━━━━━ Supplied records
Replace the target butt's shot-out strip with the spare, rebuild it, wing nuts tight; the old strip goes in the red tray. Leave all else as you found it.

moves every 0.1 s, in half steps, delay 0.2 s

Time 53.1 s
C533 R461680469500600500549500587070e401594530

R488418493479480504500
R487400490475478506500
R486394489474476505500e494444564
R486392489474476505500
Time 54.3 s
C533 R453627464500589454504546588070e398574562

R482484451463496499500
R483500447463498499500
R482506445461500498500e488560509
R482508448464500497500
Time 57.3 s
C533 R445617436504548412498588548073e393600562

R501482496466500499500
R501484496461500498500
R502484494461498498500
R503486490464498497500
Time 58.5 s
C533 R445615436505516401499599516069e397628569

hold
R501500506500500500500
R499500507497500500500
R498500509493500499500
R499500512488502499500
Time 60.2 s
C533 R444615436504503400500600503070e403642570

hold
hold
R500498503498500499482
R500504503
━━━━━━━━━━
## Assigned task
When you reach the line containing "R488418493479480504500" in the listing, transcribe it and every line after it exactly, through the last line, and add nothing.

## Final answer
R488418493479480504500
R487400490475478506500
R486394489474476505500e494444564
R486392489474476505500
Time 54.3 s
C533 R453627464500589454504546588070e398574562

R482484451463496499500
R483500447463498499500
R482506445461500498500e488560509
R482508448464500497500
Time 57.3 s
C533 R445617436504548412498588548073e393600562

R501482496466500499500
R501484496461500498500
R502484494461498498500
R503486490464498497500
Time 58.5 s
C533 R445615436505516401499599516069e397628569

hold
R501500506500500500500
R499500507497500500500
R498500509493500499500
R499500512488502499500
Time 60.2 s
C533 R444615436504503400500600503070e403642570

hold
hold
R500498503498500499482
R500504503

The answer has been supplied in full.